Rose kept driving. Soon, she was at the double paths of railroad tracks that came right before the gravel pit bus station. Her little bus fit exactly between those two sets of tracks, and she stopped in the narrow space because she noticed that trains were coming in both directions. Her husband and her old men lovers pulled down the windows of the bus and leaned out like kindergartners, watching. The trains were painted bright like wooden children’s toys, and stenciled on the sides of each boxcar in block letters were the freight contents: APPLES, BLANKETS, CANDY, DIAMONDS, EXPLOSIVES, FABRIC, GRAVY, HAIRCUTS—a continuing, alphabetical account of all a life’s ingredients.
They watched this for a long time. But those boxcars were moving slowly, and repeating themselves in new, foreign alphabets. So the old men lovers became bored, finally, and pulled up the windows of Rose’s bus for some quietness.

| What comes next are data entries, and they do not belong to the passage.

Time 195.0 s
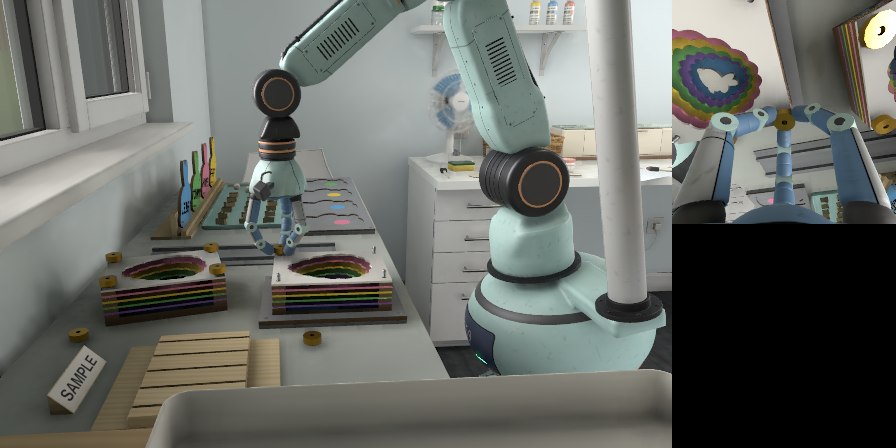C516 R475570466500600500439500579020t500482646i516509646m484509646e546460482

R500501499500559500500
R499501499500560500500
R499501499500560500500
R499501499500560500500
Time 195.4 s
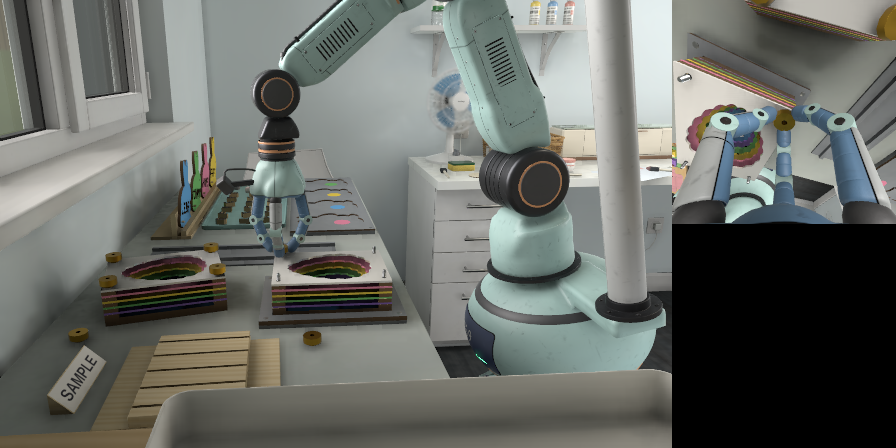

They rested and waited, stuck as they were between those two lazy trains. And Rose, who had been up early that morning, took the key out of the ignition, took off her hat and gloves, and went to sleep. The old men lovers talked about her husband among themselves, fascinated. They whispered low to each other, but she could hear some pieces of words. “Hush,” she kept hearing them say, and “shh” and “she” and “and.” And, murmured together, those pieces of words made a sound just like the whole word “husband.” That’s the word she was hearing, in any case, as she dozed on the bus, with all of her old men together and behind her and so pleased just to see her again.